Just Say No to Winter Viruses

By David Blyweiss, M.D., Advanced Natural Wellness

November 17, 2014

  • Antibiotics don’t cure colds or flu
  • Arm yourself with the strongest defense
  • … And halt winter viruses in their tracks

Now that cooler weather has arrived across most of the U.S., more and more of my patients are coming in hacking and coughing from a cold or flu. Many of them have just arrived from their northern homes, looking forward to a nice warm winter in the Sunshine State.

Quite a few of them, unfortunately, were struck down by a cold-weather virus before they headed south. Their throats hurt, they’re tired of being sick, and almost all of them ask me the same thing: “Doc, I’m miserable. Can you give me an antibiotic to help get over this thing?”

A lot of these folks swear that antibiotics have cured a cold or flu in the past. But that’s not really the case.
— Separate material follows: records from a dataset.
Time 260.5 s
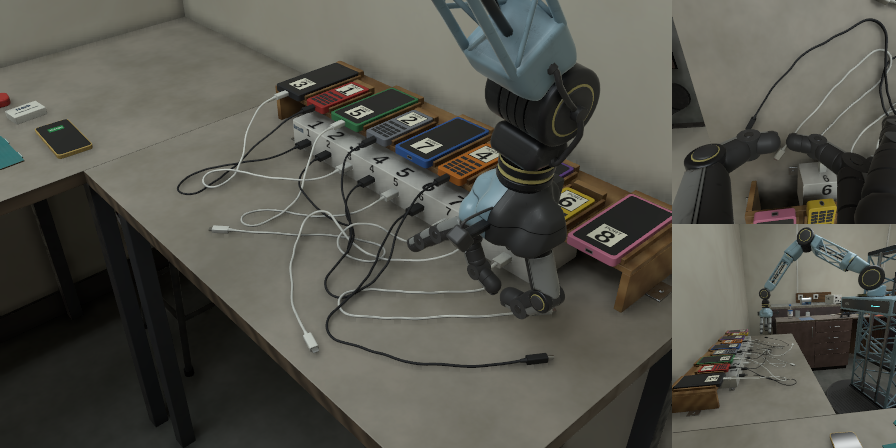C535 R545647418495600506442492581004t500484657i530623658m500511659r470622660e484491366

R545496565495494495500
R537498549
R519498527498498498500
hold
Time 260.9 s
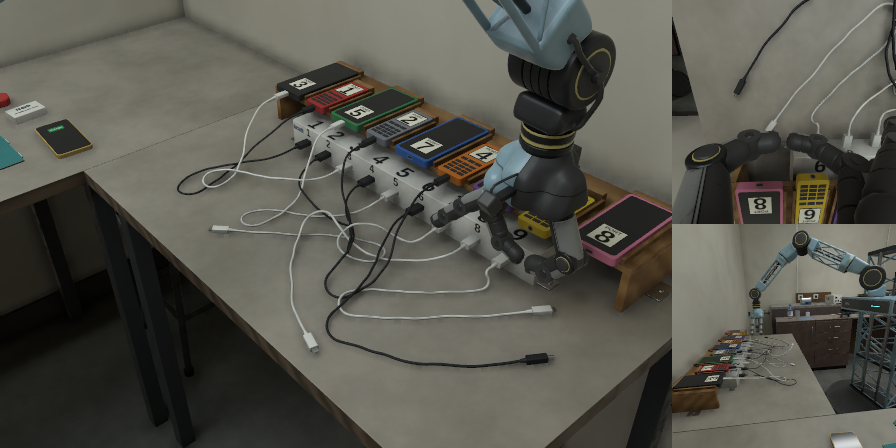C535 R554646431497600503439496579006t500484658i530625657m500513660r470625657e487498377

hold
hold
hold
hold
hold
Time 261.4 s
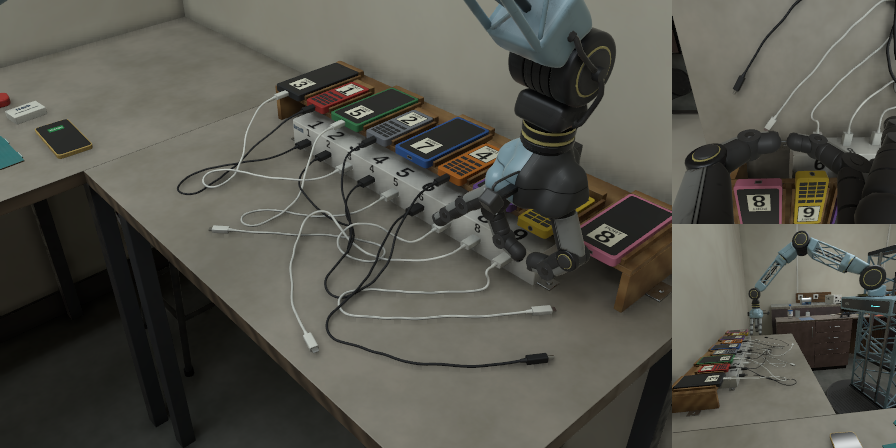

You see, when you have a respiratory infection, it usually takes about 18 days before the cough disappears. But most people think their hacking should stop within seven to 10 days, tops. So, somewhere around the 12th or 13th day, they get worried. That’s when they head to their doc to demand an antibiotic.

When their cough disappears less than a week after starting the antibiotic, the patient is convinced the drug has worked its magic. The truth is, that cough would have disappeared on its own in the same matter of time.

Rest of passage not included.